Лицо войны(Современная орфография)
Шрифт:
Тихо шевелились губы, но неизвестно, что шептали они, слова ли молитвы, или дорогие имена, глаза прямо и неподвижно смотрели на темные в сумраке образа, но кто знает, не искали ли они в строгих чертах святых ликов сходства с тем, к кому рвалось сердце.
Батюшка служил неторопливо, внимательно и вдумчиво, и привычные, с детства знакомые слова прониклись новым, более глубоким и прекрасным смыслом.
— Слава те, Господи, в храме Божьем честь честью праздник встречаем, — радовались солдаты забывая на час тревоги, опасности и ужасы
Всенощная приближалась к концу, когда случилось то неожиданное, нелепое и страшное, чего люди не могли даже сознать в первую минуту.
Снаружи раздался какой-то, сперва отдаленный, но быстро приближавшийся свист и вой, затем звук, похожий на громовой удар, с купола над алтарем посыпались обломки, щепы досок, целые облака пыли, наполнили священное место.
В первое мгновение все оцепенели.
Первым опомнился полковой командир. С криком — «батюшка, отец Алексей» — он бросился к алтарю, за ним с смутным гулом ужаса и смятения, тесня и толкая друг друга, ринулись вперед все, находившиеся в церкви.
— Храма Божия не щадят, нехристи, прости Господи, — батюшку убили, нечестивые, — в святой то вечер, — вырывались отдельные восклицания.
И вдруг, покрывая другие голоса, раздался спокойный и важный голос человека, только что избежавшего смертельной опасности.
— Не ропщите, братья, и успокойтесь. Возблагодарим Бога за наше спасение и будем продолжать молиться.
В раскрытых царских вратах стоял невредимый отец Алексей, за его спиной все было разбито, разворочено и разрушено.
Шелест облегченного вздоха пронесся по храму; руки, как одна, поднялись для крестного знамения, и все головы склонились дружным и мягким движением, каким клонятся тяжелые колосья созревшего хлеба под ласковым дуновением летнего ветерка.
— Миром Господу помолимся, — возгласил священник, продолжая служение, а с высоты, сквозь разбитую влетевшим снарядом крышу сверкало искрами бесчисленных звезд прекрасное, рождественское небо.
Артиллерия на позицию…
Где-то за горой, там, где к небу тянулись черные столбы дыма и гремели отдаленные залпы, шел бой… Оттуда шли вереницей раненые, несли на носилках закрытых с головой людей, и по белому полотну стекали вниз и капали на траву темные капли густой крови.

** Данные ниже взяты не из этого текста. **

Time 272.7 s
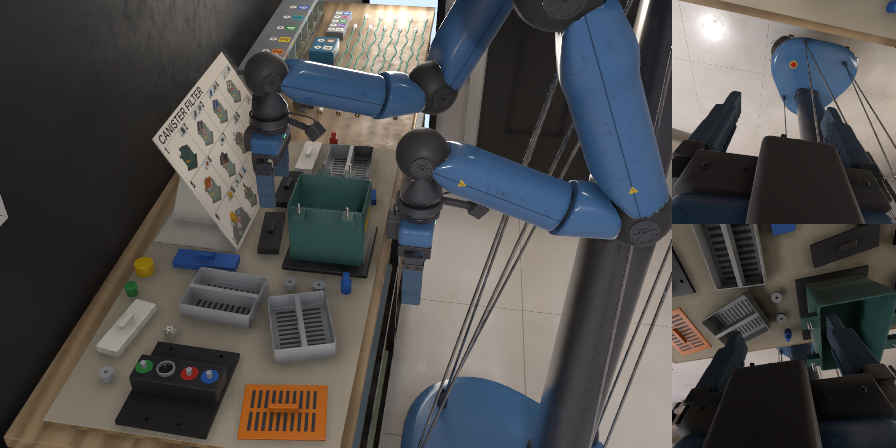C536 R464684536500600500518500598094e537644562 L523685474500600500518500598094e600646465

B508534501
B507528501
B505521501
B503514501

Лазаретные линейки, переваливаясь по ухабам глубоких вбитых колей, медленно двигались оттуда, переполненные людьми, охающими и стонущими при каждом толчке: иногда, нахлестывая нагайкой вспотевшую, загнанную лошадь, проносился по дороге, искусно лавируя между повозками и бредущими один за другим пехотинцами, казак-ординарец, на скаку передавая короткие приказания и, осадив маленькую, длинногривую, коренастую лошадку, мчался обратно, вверх по вьющейся в гору пыльной дороге.
Небо было мрачно.
Черный дым, смешиваясь с тяжелыми, мрачными тучами, надвигавшимися вместе с сумерками, низко полз над вершинами шумящего, густого леса…
Пламени не было видно. За горой и за лесом только взметывалось иногда багряное зарево, но что горело, близко ли горело или далеко, — разобрать было невозможно.
Стал накрапывать дождь, мелкий, осенний…
С зеленого ската почти незаметные на темном фоне быстро спускающихся сумерек начали сползать колонны пехоты, неторопливые, твердо ступающие и сосредоточенные массы людей…
Но люди эти были уже не те, что утром. Теперь, уже обожженные боевым огнем, они глянули в лицо смерти… Некоторые были без амуниции, брошенной, вероятно, во время атаки, другие шли с завязанными руками и головами, но здоровые руки крепко держали винтовки и глаза глядели по-прежнему спокойно и решительно…
Глядя на них было видно, что они хотя и идут назад, но не отступают…
И действительно!.. Они не отступали!
Решено было только изменить позицию, чтобы отходом в сторону избегнуть неприятельского глубокого обхода.
Теперь пехота, весь день не выходившая из огня, выполнила этот маневр, чтобы еще, быть может, целую ночь сидеть в сырых, холодных окопах или прятаться от свинцового дождя в кустарники лесной опушки.
Дождь шел все сильнее и сильнее…
Падали уже частые крупные капли, шурша о листья низкорослого кустарника, барабаня по крышам повозок и лазаретных линеек и превращая серые солдатские рубахи в черные.
Но люди не роптали.
Это был освежающий, благодатный дождь после двух недель переходов по пыльным песчаным дорогам под знойными лучами августовского солнца, при большом недостатке в воде и отдыхе…
— Бог дождичка послал! — произнес, крестясь, низкий бородатый солдат без сумки и скатки. — Давно пора: поистомились с засухой-то!
Голова у него была забинтована, фуражки не было.
Произнес он эти простые слова таким тоном, словно не было войны, словно не он целый день стоял под австрийскими пулями, словно не он ранен в голову и не он будет целую ночь лежать в окопах и ходить в штыки на неприятельские цепи; казалось, этот низкорослый, бородатый мужик просто вышел из избы в поле и порадовался дождю!..
А мимо ползли все новые к новые колонны пехоты; на горе, грохоча в сгустившемся мраке тяжелыми колесами, приближалась невидимая артиллерия, и слышалось только громыхание, ржанье лошадей и громкие, ободряющие окрики ездовых…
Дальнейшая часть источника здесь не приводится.